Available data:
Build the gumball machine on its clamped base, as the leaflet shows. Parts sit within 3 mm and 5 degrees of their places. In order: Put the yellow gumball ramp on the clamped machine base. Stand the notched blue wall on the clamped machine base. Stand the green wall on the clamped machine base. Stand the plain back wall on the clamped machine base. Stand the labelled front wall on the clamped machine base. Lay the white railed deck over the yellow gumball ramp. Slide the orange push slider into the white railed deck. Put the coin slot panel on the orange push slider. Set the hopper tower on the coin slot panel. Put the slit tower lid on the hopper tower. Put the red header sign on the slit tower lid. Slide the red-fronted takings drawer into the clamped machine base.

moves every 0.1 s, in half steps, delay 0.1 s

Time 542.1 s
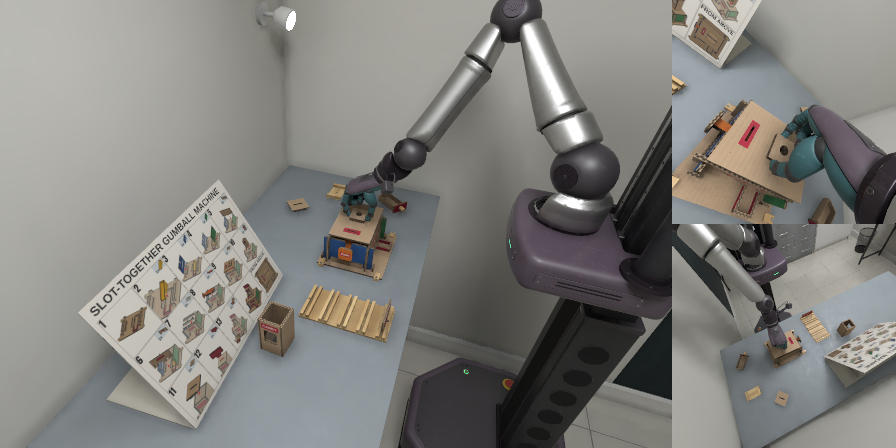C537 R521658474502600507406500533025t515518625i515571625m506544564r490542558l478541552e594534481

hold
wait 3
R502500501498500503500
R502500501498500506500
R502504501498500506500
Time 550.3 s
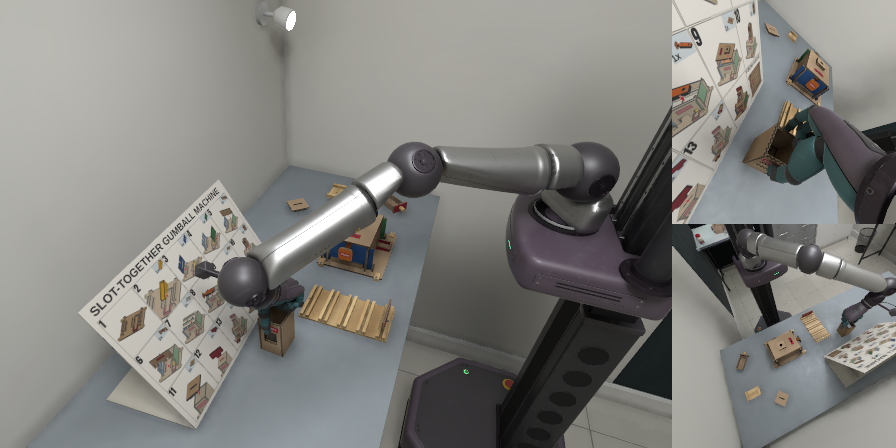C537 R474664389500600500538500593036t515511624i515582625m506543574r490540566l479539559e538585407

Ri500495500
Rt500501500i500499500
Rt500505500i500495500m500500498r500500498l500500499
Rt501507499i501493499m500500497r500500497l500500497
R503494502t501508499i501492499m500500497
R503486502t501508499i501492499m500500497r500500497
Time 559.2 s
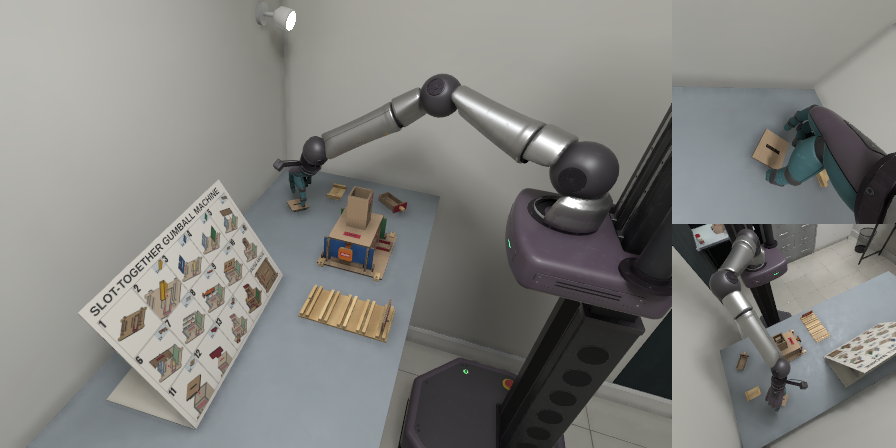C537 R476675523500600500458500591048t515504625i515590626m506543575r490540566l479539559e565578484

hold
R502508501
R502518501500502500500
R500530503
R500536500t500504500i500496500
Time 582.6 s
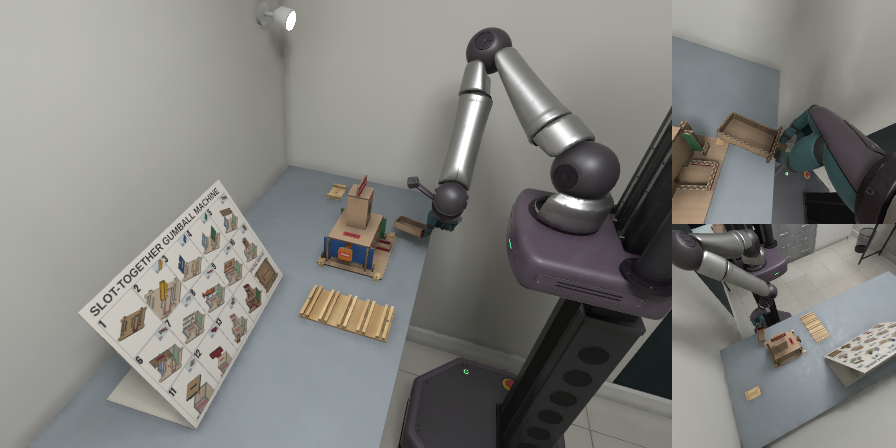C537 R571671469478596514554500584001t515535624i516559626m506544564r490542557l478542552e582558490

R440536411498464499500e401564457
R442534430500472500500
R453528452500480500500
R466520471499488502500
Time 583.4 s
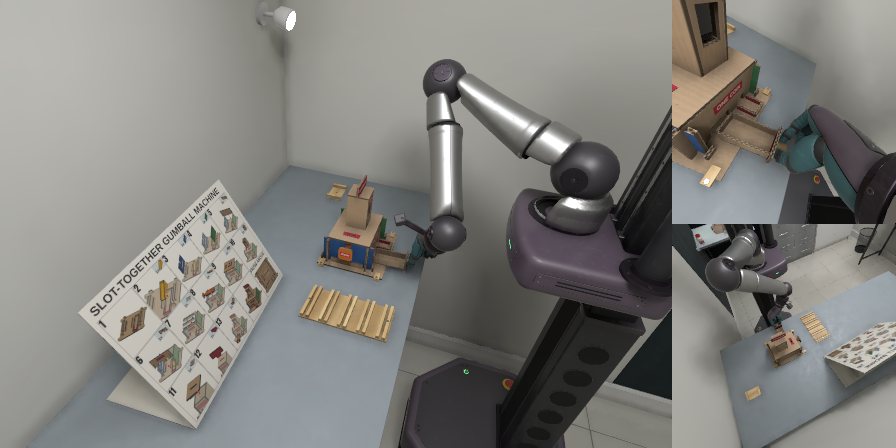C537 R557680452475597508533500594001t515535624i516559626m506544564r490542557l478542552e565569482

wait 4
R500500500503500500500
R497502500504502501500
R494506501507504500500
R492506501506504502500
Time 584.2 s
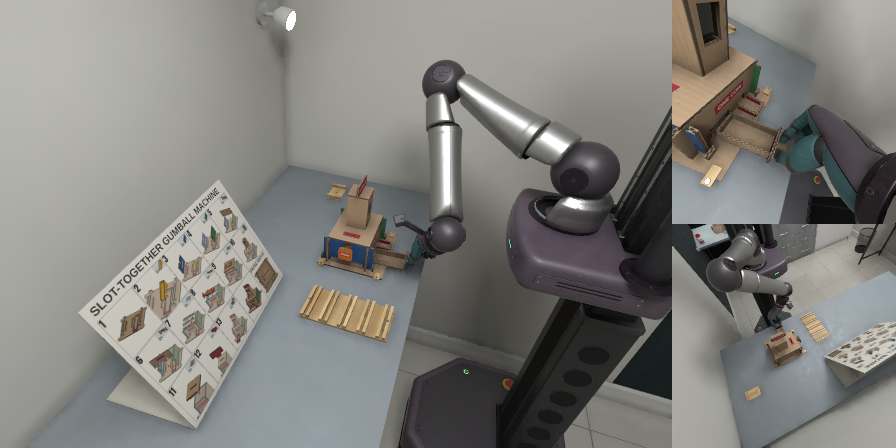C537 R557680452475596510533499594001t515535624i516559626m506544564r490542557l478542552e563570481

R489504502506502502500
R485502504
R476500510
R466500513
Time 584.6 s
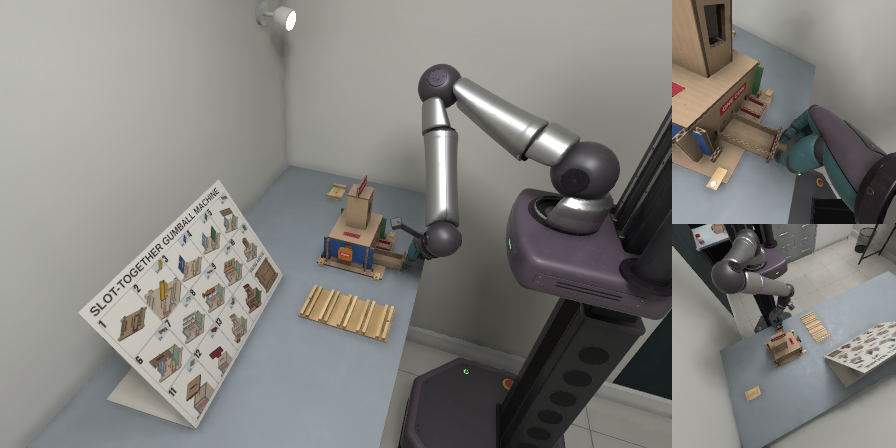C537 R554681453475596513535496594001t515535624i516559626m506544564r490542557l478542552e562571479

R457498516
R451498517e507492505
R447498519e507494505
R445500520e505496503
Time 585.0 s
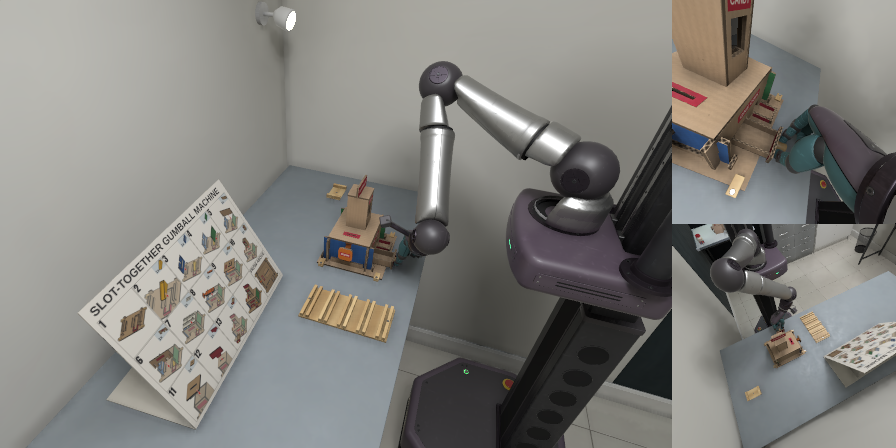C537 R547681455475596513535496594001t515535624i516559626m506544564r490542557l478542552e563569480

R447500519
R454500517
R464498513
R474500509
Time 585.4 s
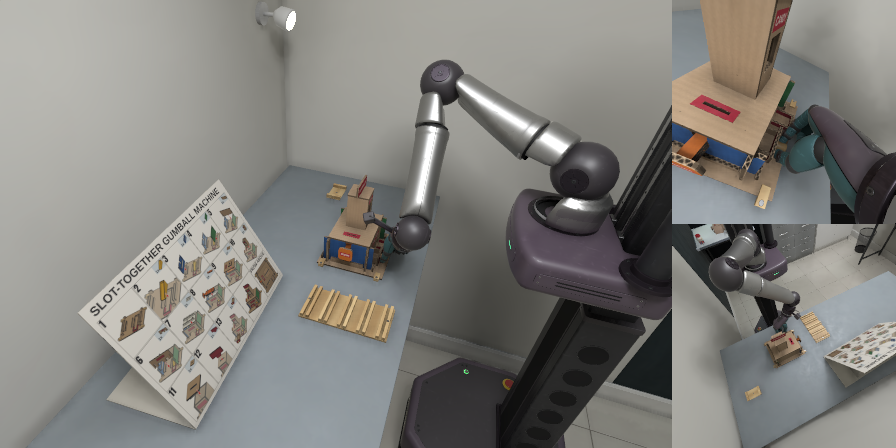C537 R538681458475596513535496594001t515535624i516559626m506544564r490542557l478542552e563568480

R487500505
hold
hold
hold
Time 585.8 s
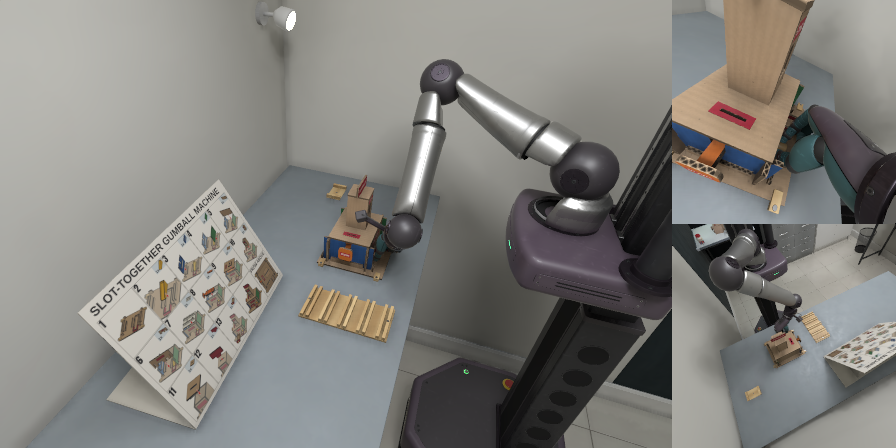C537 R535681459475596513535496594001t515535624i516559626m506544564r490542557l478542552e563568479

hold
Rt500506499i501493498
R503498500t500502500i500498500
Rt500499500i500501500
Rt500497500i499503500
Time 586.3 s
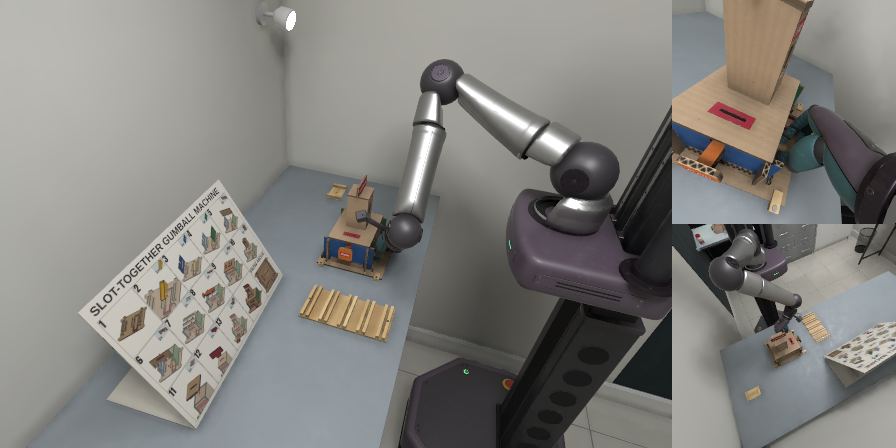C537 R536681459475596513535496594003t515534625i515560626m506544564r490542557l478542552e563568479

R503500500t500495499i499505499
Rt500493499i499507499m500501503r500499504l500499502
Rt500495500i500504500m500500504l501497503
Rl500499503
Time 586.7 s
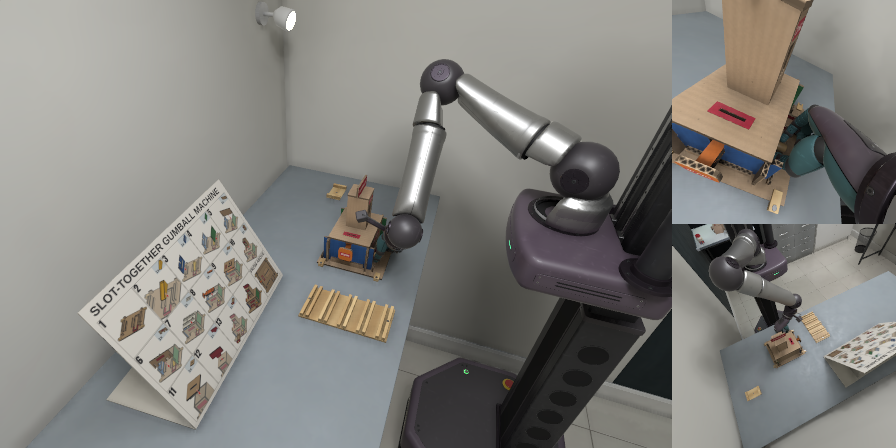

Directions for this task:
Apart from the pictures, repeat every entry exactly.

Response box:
Build the gumball machine on its clamped base, as the leaflet shows. Parts sit within 3 mm and 5 degrees of their places. In order: Put the yellow gumball ramp on the clamped machine base. Stand the notched blue wall on the clamped machine base. Stand the green wall on the clamped machine base. Stand the plain back wall on the clamped machine base. Stand the labelled front wall on the clamped machine base. Lay the white railed deck over the yellow gumball ramp. Slide the orange push slider into the white railed deck. Put the coin slot panel on the orange push slider. Set the hopper tower on the coin slot panel. Put the slit tower lid on the hopper tower. Put the red header sign on the slit tower lid. Slide the red-fronted takings drawer into the clamped machine base.

moves every 0.1 s, in half steps, delay 0.1 s

Time 542.1 s
C537 R521658474502600507406500533025t515518625i515571625m506544564r490542558l478541552e594534481

hold
wait 3
R502500501498500503500
R502500501498500506500
R502504501498500506500
Time 550.3 s
C537 R474664389500600500538500593036t515511624i515582625m506543574r490540566l479539559e538585407

Ri500495500
Rt500501500i500499500
Rt500505500i500495500m500500498r500500498l500500499
Rt501507499i501493499m500500497r500500497l500500497
R503494502t501508499i501492499m500500497
R503486502t501508499i501492499m500500497r500500497
Time 559.2 s
C537 R476675523500600500458500591048t515504625i515590626m506543575r490540566l479539559e565578484

hold
R502508501
R502518501500502500500
R500530503
R500536500t500504500i500496500
Time 582.6 s
C537 R571671469478596514554500584001t515535624i516559626m506544564r490542557l478542552e582558490

R440536411498464499500e401564457
R442534430500472500500
R453528452500480500500
R466520471499488502500
Time 583.4 s
C537 R557680452475597508533500594001t515535624i516559626m506544564r490542557l478542552e565569482

wait 4
R500500500503500500500
R497502500504502501500
R494506501507504500500
R492506501506504502500
Time 584.2 s
C537 R557680452475596510533499594001t515535624i516559626m506544564r490542557l478542552e563570481

R489504502506502502500
R485502504
R476500510
R466500513
Time 584.6 s
C537 R554681453475596513535496594001t515535624i516559626m506544564r490542557l478542552e562571479

R457498516
R451498517e507492505
R447498519e507494505
R445500520e505496503
Time 585.0 s
C537 R547681455475596513535496594001t515535624i516559626m506544564r490542557l478542552e563569480

R447500519
R454500517
R464498513
R474500509
Time 585.4 s
C537 R538681458475596513535496594001t515535624i516559626m506544564r490542557l478542552e563568480

R487500505
hold
hold
hold
Time 585.8 s
C537 R535681459475596513535496594001t515535624i516559626m506544564r490542557l478542552e563568479

hold
Rt500506499i501493498
R503498500t500502500i500498500
Rt500499500i500501500
Rt500497500i499503500
Time 586.3 s
C537 R536681459475596513535496594003t515534625i515560626m506544564r490542557l478542552e563568479

R503500500t500495499i499505499
Rt500493499i499507499m500501503r500499504l500499502
Rt500495500i500504500m500500504l501497503
Rl500499503
Time 586.7 s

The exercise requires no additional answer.